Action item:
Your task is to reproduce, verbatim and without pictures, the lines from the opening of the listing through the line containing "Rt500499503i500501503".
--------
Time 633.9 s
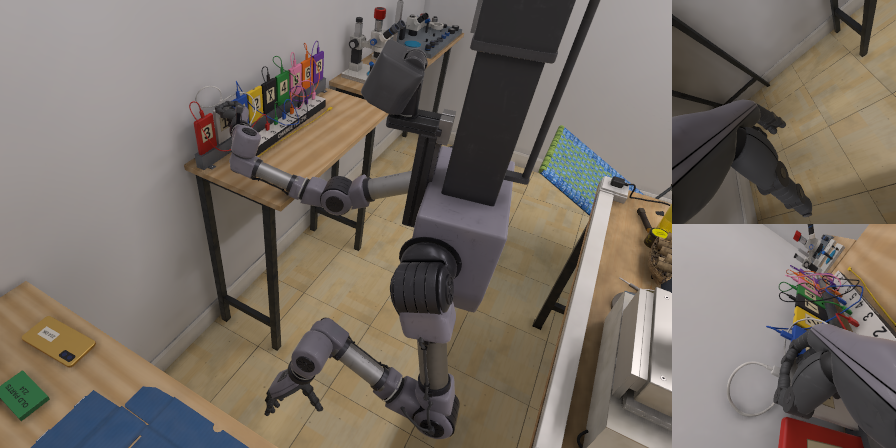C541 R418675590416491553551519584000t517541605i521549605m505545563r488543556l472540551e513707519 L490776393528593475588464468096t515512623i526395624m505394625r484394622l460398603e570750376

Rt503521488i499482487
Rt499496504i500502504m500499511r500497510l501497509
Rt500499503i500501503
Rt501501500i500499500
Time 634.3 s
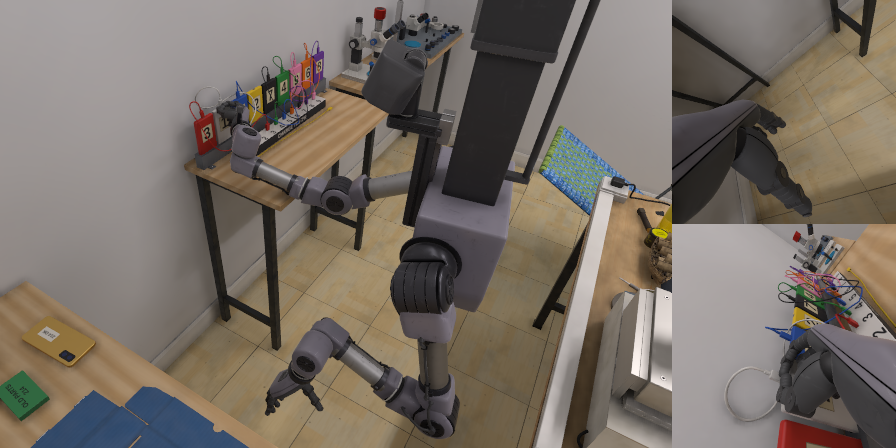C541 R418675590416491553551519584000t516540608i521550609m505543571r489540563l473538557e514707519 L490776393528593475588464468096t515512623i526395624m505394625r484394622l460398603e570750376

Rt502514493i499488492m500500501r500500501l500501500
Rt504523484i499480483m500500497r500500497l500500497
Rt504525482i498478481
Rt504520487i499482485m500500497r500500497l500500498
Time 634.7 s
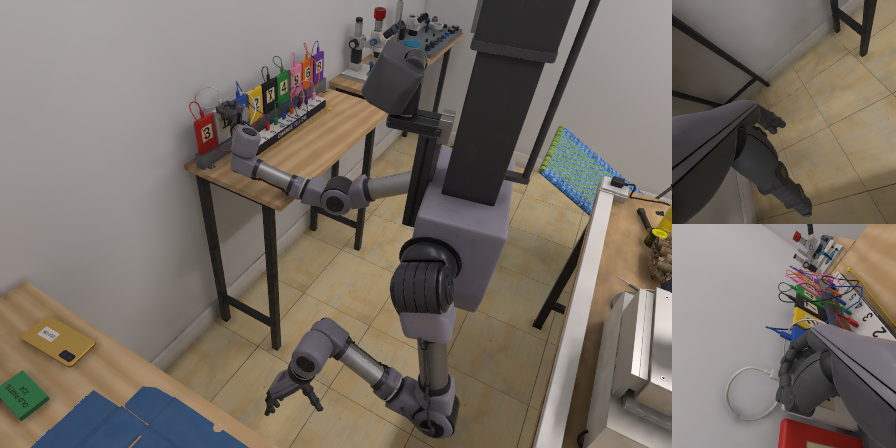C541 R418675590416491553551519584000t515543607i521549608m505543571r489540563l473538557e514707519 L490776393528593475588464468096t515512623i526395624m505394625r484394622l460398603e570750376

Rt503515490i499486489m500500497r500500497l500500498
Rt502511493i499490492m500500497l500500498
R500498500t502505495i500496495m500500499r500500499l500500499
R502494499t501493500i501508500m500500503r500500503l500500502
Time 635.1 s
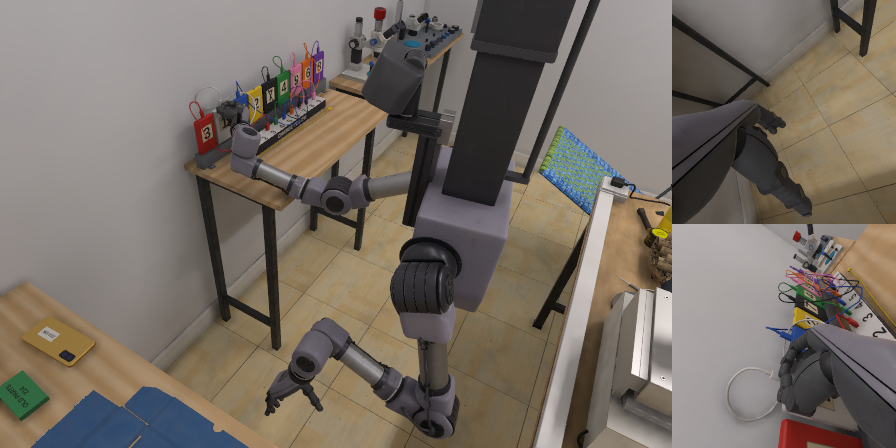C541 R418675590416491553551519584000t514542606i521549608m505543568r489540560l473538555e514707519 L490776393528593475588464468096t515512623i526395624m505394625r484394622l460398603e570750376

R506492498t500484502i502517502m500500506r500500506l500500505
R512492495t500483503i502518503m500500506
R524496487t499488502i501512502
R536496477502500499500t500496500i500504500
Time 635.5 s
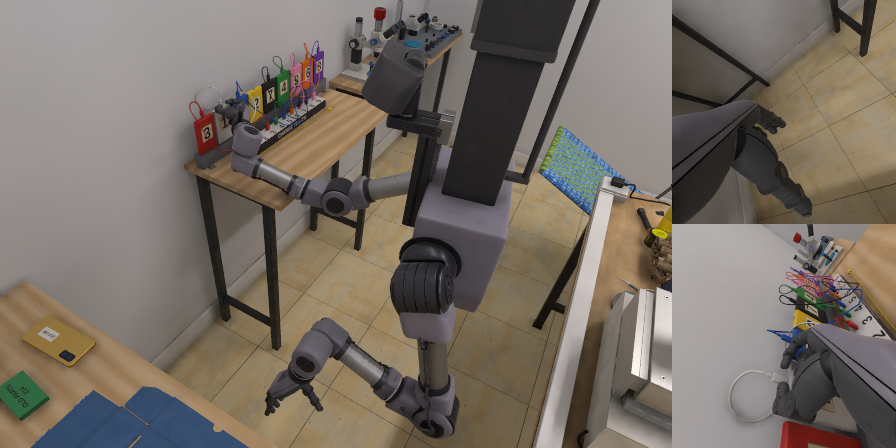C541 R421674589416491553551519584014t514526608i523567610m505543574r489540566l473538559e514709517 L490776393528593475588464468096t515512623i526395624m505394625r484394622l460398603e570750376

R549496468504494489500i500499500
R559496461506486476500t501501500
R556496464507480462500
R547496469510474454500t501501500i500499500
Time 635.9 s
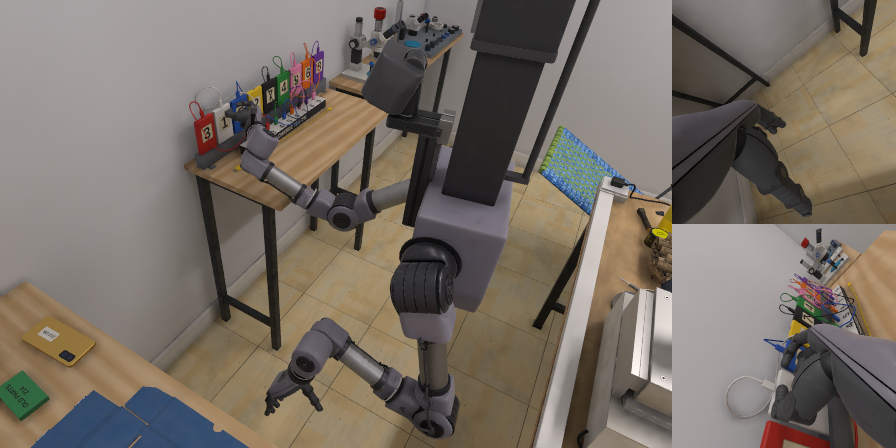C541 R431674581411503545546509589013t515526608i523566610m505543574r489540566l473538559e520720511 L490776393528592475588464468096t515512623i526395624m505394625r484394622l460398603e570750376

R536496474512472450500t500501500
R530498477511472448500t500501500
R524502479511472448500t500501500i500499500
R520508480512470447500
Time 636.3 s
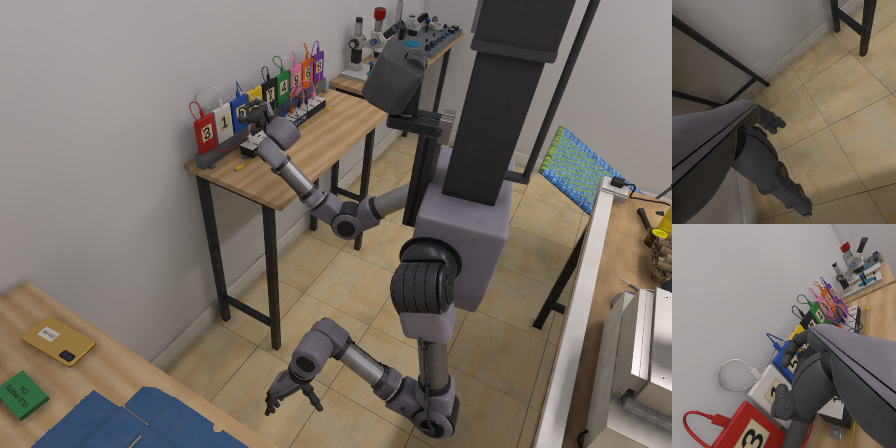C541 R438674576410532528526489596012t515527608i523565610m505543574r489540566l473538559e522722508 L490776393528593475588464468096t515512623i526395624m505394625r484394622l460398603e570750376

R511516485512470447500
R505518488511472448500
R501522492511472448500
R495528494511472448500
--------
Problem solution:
Time 633.9 s
C541 R418675590416491553551519584000t517541605i521549605m505545563r488543556l472540551e513707519 L490776393528593475588464468096t515512623i526395624m505394625r484394622l460398603e570750376

Rt503521488i499482487
Rt499496504i500502504m500499511r500497510l501497509
Rt500499503i500501503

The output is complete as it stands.